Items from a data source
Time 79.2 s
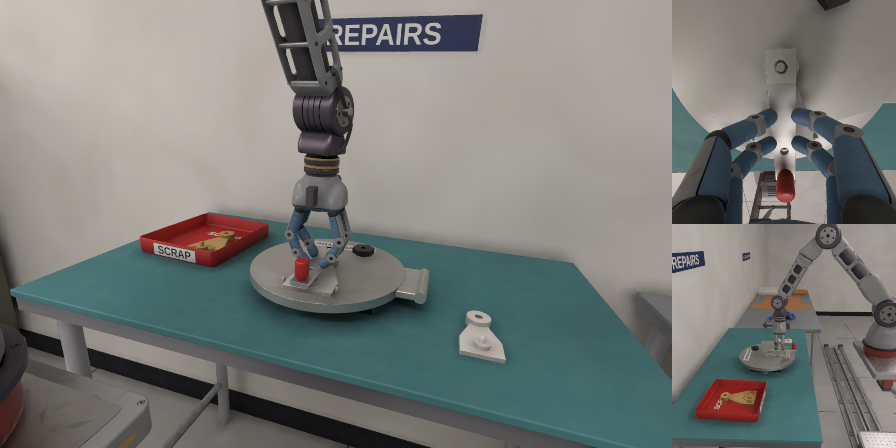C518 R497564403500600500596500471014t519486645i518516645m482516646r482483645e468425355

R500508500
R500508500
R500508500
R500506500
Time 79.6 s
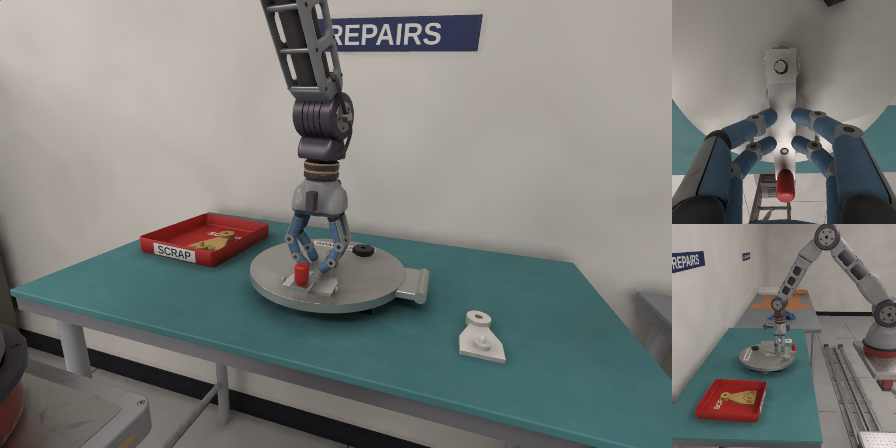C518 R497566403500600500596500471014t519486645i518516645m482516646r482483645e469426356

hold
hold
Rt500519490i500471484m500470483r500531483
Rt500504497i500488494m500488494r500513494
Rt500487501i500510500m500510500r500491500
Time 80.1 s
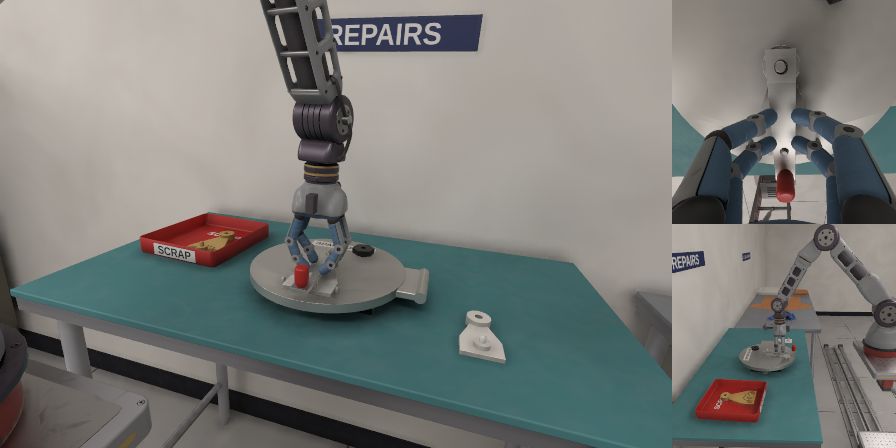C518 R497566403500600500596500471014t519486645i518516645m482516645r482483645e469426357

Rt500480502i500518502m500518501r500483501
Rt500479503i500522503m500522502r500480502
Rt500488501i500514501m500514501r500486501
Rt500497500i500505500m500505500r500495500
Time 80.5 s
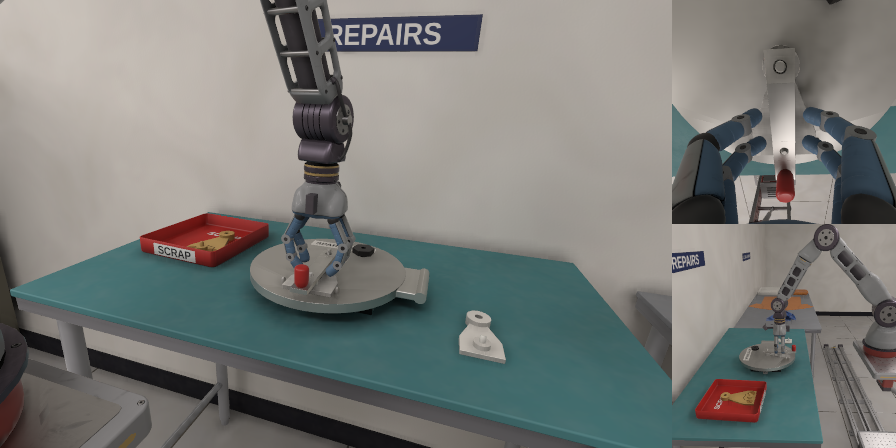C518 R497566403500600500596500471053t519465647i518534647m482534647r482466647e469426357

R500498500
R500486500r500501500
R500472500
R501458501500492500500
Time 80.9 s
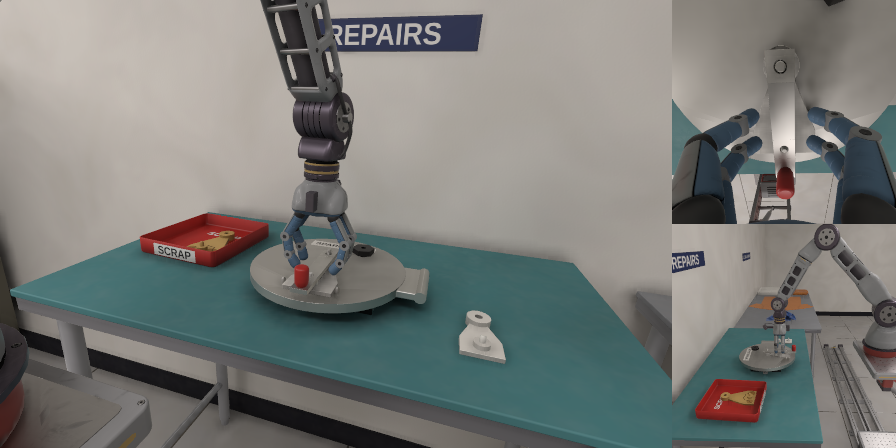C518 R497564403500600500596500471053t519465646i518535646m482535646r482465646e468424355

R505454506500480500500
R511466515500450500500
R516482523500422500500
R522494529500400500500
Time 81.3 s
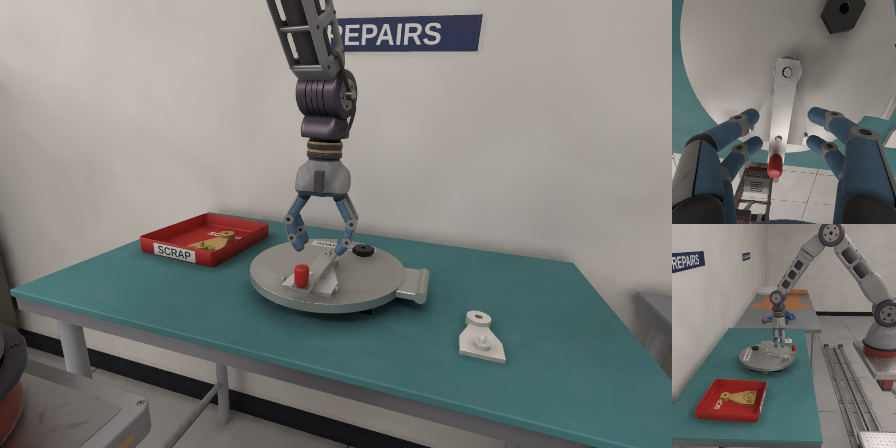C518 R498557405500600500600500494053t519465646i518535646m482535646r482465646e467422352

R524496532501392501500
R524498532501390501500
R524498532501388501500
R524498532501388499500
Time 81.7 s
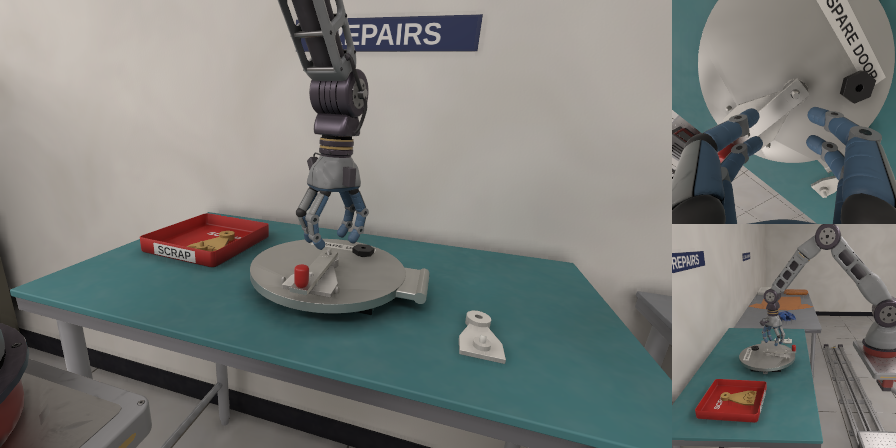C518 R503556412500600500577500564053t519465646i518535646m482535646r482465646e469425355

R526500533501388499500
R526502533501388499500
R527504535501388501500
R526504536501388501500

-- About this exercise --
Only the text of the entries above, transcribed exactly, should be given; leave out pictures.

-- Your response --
Time 79.2 s
C518 R497564403500600500596500471014t519486645i518516645m482516646r482483645e468425355

R500508500
R500508500
R500508500
R500506500
Time 79.6 s
C518 R497566403500600500596500471014t519486645i518516645m482516646r482483645e469426356

hold
hold
Rt500519490i500471484m500470483r500531483
Rt500504497i500488494m500488494r500513494
Rt500487501i500510500m500510500r500491500
Time 80.1 s
C518 R497566403500600500596500471014t519486645i518516645m482516645r482483645e469426357

Rt500480502i500518502m500518501r500483501
Rt500479503i500522503m500522502r500480502
Rt500488501i500514501m500514501r500486501
Rt500497500i500505500m500505500r500495500
Time 80.5 s
C518 R497566403500600500596500471053t519465647i518534647m482534647r482466647e469426357

R500498500
R500486500r500501500
R500472500
R501458501500492500500
Time 80.9 s
C518 R497564403500600500596500471053t519465646i518535646m482535646r482465646e468424355

R505454506500480500500
R511466515500450500500
R516482523500422500500
R522494529500400500500
Time 81.3 s
C518 R498557405500600500600500494053t519465646i518535646m482535646r482465646e467422352

R524496532501392501500
R524498532501390501500
R524498532501388501500
R524498532501388499500
Time 81.7 s
C518 R503556412500600500577500564053t519465646i518535646m482535646r482465646e469425355

R526500533501388499500
R526502533501388499500
R527504535501388501500
R526504536501388501500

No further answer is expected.